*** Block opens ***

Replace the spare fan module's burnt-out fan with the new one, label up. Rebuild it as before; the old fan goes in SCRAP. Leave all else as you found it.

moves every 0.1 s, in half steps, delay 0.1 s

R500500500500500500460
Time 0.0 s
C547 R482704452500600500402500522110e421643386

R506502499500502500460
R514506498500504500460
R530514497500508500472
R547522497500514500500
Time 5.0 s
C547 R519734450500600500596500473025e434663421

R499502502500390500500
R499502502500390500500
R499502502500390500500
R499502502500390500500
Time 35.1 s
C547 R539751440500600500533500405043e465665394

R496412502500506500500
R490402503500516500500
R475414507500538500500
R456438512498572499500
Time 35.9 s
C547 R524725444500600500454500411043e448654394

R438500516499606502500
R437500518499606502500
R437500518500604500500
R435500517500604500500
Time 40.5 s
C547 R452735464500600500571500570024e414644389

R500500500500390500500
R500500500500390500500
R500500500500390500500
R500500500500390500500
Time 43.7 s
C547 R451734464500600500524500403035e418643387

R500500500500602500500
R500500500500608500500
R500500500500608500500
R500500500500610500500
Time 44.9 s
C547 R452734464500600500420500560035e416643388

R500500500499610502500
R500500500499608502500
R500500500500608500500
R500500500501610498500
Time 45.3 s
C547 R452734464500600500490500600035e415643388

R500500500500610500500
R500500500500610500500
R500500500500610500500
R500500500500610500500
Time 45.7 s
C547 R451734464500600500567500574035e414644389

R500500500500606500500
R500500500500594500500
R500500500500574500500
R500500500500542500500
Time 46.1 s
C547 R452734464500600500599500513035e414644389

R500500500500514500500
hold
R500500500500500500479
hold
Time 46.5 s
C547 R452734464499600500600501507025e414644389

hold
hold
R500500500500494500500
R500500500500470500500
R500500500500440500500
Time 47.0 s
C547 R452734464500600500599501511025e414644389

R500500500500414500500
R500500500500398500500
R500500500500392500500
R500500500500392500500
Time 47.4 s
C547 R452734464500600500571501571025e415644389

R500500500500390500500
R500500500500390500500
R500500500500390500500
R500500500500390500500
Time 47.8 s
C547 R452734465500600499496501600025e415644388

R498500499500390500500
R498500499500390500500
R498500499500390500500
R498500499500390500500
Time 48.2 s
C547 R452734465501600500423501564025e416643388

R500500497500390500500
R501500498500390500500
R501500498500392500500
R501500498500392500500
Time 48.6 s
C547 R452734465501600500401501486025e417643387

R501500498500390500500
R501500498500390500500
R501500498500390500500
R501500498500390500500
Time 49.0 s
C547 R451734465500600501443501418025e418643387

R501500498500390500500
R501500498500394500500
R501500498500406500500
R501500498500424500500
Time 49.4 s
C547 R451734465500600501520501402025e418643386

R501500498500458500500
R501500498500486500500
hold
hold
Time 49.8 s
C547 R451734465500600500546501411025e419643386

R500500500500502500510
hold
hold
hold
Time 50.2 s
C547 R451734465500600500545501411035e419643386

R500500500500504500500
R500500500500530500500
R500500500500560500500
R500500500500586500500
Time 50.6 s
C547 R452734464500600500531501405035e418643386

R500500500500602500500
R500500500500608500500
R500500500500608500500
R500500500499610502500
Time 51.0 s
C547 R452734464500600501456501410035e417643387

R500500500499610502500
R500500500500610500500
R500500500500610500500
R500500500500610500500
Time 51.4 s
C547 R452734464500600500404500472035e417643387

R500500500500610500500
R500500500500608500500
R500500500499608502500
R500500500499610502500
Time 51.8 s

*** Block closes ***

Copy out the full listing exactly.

Replace the spare fan module's burnt-out fan with the new one, label up. Rebuild it as before; the old fan goes in SCRAP. Leave all else as you found it.

moves every 0.1 s, in half steps, delay 0.1 s

R500500500500500500460
Time 0.0 s
C547 R482704452500600500402500522110e421643386

R506502499500502500460
R514506498500504500460
R530514497500508500472
R547522497500514500500
Time 5.0 s
C547 R519734450500600500596500473025e434663421

R499502502500390500500
R499502502500390500500
R499502502500390500500
R499502502500390500500
Time 35.1 s
C547 R539751440500600500533500405043e465665394

R496412502500506500500
R490402503500516500500
R475414507500538500500
R456438512498572499500
Time 35.9 s
C547 R524725444500600500454500411043e448654394

R438500516499606502500
R437500518499606502500
R437500518500604500500
R435500517500604500500
Time 40.5 s
C547 R452735464500600500571500570024e414644389

R500500500500390500500
R500500500500390500500
R500500500500390500500
R500500500500390500500
Time 43.7 s
C547 R451734464500600500524500403035e418643387

R500500500500602500500
R500500500500608500500
R500500500500608500500
R500500500500610500500
Time 44.9 s
C547 R452734464500600500420500560035e416643388

R500500500499610502500
R500500500499608502500
R500500500500608500500
R500500500501610498500
Time 45.3 s
C547 R452734464500600500490500600035e415643388

R500500500500610500500
R500500500500610500500
R500500500500610500500
R500500500500610500500
Time 45.7 s
C547 R451734464500600500567500574035e414644389

R500500500500606500500
R500500500500594500500
R500500500500574500500
R500500500500542500500
Time 46.1 s
C547 R452734464500600500599500513035e414644389

R500500500500514500500
hold
R500500500500500500479
hold
Time 46.5 s
C547 R452734464499600500600501507025e414644389

hold
hold
R500500500500494500500
R500500500500470500500
R500500500500440500500
Time 47.0 s
C547 R452734464500600500599501511025e414644389

R500500500500414500500
R500500500500398500500
R500500500500392500500
R500500500500392500500
Time 47.4 s
C547 R452734464500600500571501571025e415644389

R500500500500390500500
R500500500500390500500
R500500500500390500500
R500500500500390500500
Time 47.8 s
C547 R452734465500600499496501600025e415644388

R498500499500390500500
R498500499500390500500
R498500499500390500500
R498500499500390500500
Time 48.2 s
C547 R452734465501600500423501564025e416643388

R500500497500390500500
R501500498500390500500
R501500498500392500500
R501500498500392500500
Time 48.6 s
C547 R452734465501600500401501486025e417643387

R501500498500390500500
R501500498500390500500
R501500498500390500500
R501500498500390500500
Time 49.0 s
C547 R451734465500600501443501418025e418643387

R501500498500390500500
R501500498500394500500
R501500498500406500500
R501500498500424500500
Time 49.4 s
C547 R451734465500600501520501402025e418643386

R501500498500458500500
R501500498500486500500
hold
hold
Time 49.8 s
C547 R451734465500600500546501411025e419643386

R500500500500502500510
hold
hold
hold
Time 50.2 s
C547 R451734465500600500545501411035e419643386

R500500500500504500500
R500500500500530500500
R500500500500560500500
R500500500500586500500
Time 50.6 s
C547 R452734464500600500531501405035e418643386

R500500500500602500500
R500500500500608500500
R500500500500608500500
R500500500499610502500
Time 51.0 s
C547 R452734464500600501456501410035e417643387

R500500500499610502500
R500500500500610500500
R500500500500610500500
R500500500500610500500
Time 51.4 s
C547 R452734464500600500404500472035e417643387

R500500500500610500500
R500500500500608500500
R500500500499608502500
R500500500499610502500
Time 51.8 s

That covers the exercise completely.